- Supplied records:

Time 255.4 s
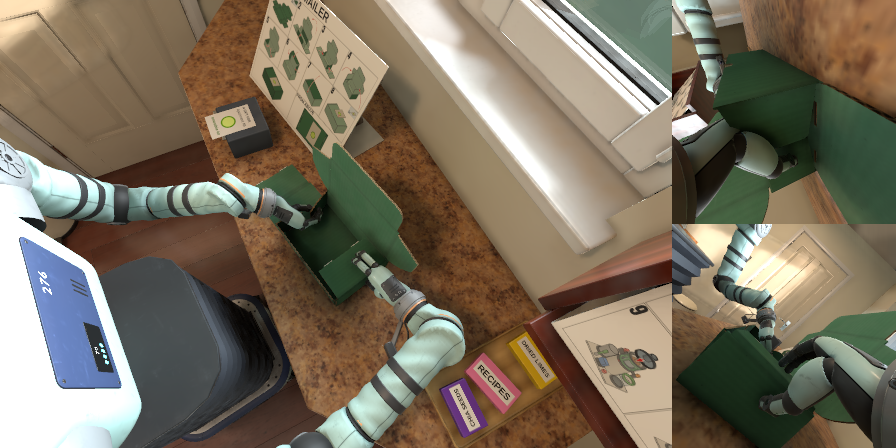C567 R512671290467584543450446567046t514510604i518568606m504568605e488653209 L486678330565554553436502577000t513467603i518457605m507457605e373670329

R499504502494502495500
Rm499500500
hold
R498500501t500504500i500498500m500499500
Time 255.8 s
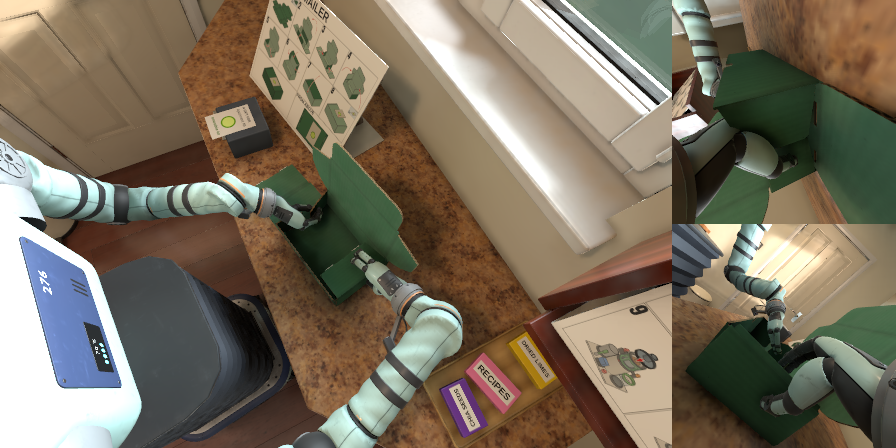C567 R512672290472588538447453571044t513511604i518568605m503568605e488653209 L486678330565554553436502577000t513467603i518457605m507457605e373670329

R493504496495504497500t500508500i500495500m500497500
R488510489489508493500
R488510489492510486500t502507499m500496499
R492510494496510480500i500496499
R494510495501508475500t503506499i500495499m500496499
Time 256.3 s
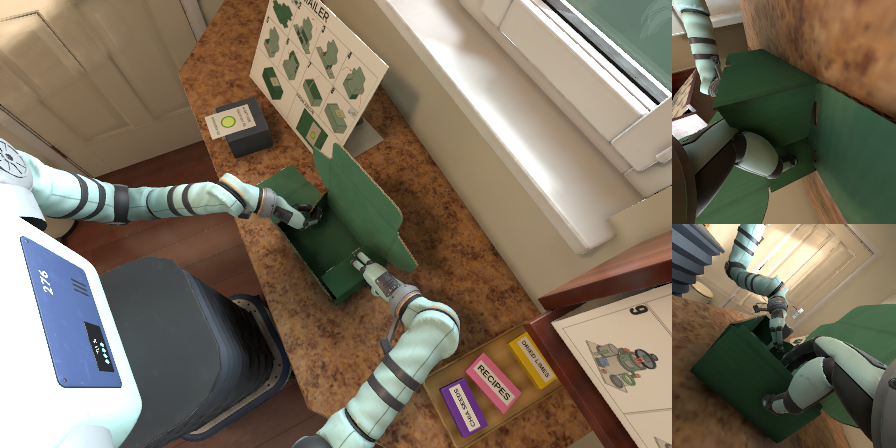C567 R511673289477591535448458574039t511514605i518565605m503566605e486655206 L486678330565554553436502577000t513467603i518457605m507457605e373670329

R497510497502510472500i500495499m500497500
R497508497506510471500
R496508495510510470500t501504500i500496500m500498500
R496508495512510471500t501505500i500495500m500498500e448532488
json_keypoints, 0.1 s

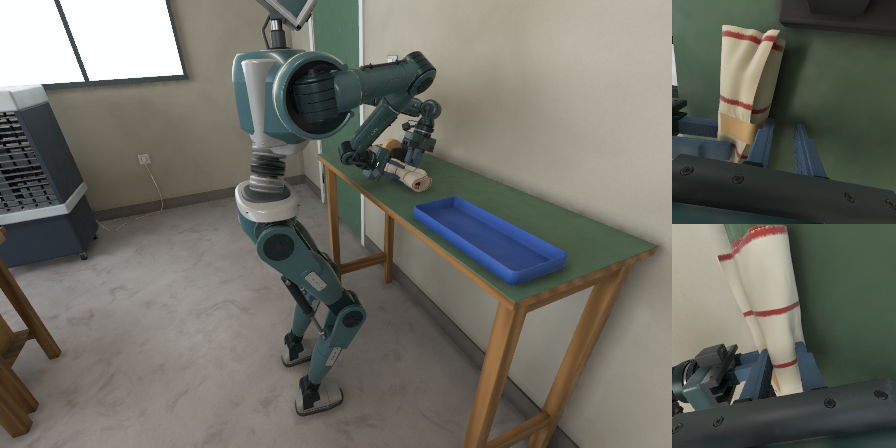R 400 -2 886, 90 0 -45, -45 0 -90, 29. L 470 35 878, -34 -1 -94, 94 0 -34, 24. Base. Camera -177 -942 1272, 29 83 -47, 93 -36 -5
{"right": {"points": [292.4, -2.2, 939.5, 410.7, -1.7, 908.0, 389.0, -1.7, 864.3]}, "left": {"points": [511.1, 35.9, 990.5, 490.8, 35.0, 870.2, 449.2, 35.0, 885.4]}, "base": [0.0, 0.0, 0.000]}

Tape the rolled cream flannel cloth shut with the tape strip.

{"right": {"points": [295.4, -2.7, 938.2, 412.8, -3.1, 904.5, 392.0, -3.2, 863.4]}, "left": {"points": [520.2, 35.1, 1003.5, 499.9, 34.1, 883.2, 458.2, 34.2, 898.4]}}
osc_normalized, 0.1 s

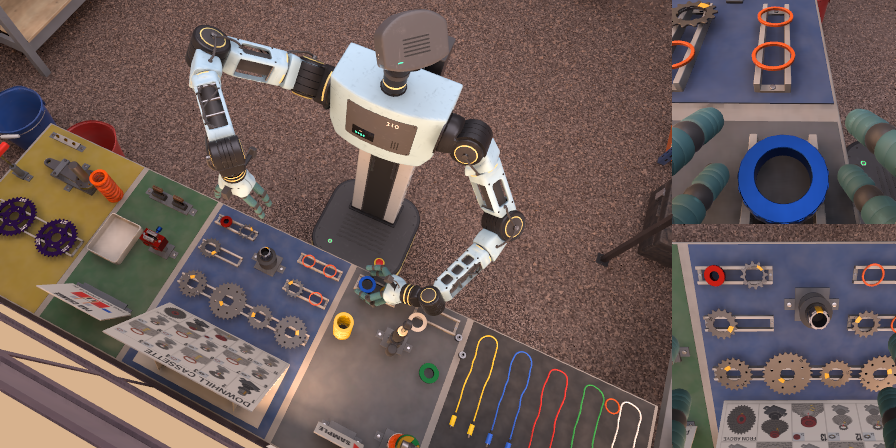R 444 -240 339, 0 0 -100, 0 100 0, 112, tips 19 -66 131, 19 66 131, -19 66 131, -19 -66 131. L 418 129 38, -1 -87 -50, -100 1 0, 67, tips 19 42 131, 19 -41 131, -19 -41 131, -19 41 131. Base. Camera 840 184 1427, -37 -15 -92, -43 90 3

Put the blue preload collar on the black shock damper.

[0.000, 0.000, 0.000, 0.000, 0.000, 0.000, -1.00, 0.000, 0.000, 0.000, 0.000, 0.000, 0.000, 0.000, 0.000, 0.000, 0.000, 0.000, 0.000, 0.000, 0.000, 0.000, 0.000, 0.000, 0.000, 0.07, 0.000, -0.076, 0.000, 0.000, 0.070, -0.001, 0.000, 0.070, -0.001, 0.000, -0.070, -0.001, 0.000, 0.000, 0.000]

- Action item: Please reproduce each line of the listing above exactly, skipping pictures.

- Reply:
Time 255.4 s
C567 R512671290467584543450446567046t514510604i518568606m504568605e488653209 L486678330565554553436502577000t513467603i518457605m507457605e373670329

R499504502494502495500
Rm499500500
hold
R498500501t500504500i500498500m500499500
Time 255.8 s
C567 R512672290472588538447453571044t513511604i518568605m503568605e488653209 L486678330565554553436502577000t513467603i518457605m507457605e373670329

R493504496495504497500t500508500i500495500m500497500
R488510489489508493500
R488510489492510486500t502507499m500496499
R492510494496510480500i500496499
R494510495501508475500t503506499i500495499m500496499
Time 256.3 s
C567 R511673289477591535448458574039t511514605i518565605m503566605e486655206 L486678330565554553436502577000t513467603i518457605m507457605e373670329

R497510497502510472500i500495499m500497500
R497508497506510471500
R496508495510510470500t501504500i500496500m500498500
R496508495512510471500t501505500i500495500m500498500e448532488
json_keypoints, 0.1 s

R 400 -2 886, 90 0 -45, -45 0 -90, 29. L 470 35 878, -34 -1 -94, 94 0 -34, 24. Base. Camera -177 -942 1272, 29 83 -47, 93 -36 -5
{"right": {"points": [292.4, -2.2, 939.5, 410.7, -1.7, 908.0, 389.0, -1.7, 864.3]}, "left": {"points": [511.1, 35.9, 990.5, 490.8, 35.0, 870.2, 449.2, 35.0, 885.4]}, "base": [0.0, 0.0, 0.000]}

Tape the rolled cream flannel cloth shut with the tape strip.

{"right": {"points": [295.4, -2.7, 938.2, 412.8, -3.1, 904.5, 392.0, -3.2, 863.4]}, "left": {"points": [520.2, 35.1, 1003.5, 499.9, 34.1, 883.2, 458.2, 34.2, 898.4]}}
osc_normalized, 0.1 s

R 444 -240 339, 0 0 -100, 0 100 0, 112, tips 19 -66 131, 19 66 131, -19 66 131, -19 -66 131. L 418 129 38, -1 -87 -50, -100 1 0, 67, tips 19 42 131, 19 -41 131, -19 -41 131, -19 41 131. Base. Camera 840 184 1427, -37 -15 -92, -43 90 3

Put the blue preload collar on the black shock damper.

[0.000, 0.000, 0.000, 0.000, 0.000, 0.000, -1.00, 0.000, 0.000, 0.000, 0.000, 0.000, 0.000, 0.000, 0.000, 0.000, 0.000, 0.000, 0.000, 0.000, 0.000, 0.000, 0.000, 0.000, 0.000, 0.07, 0.000, -0.076, 0.000, 0.000, 0.070, -0.001, 0.000, 0.070, -0.001, 0.000, -0.070, -0.001, 0.000, 0.000, 0.000]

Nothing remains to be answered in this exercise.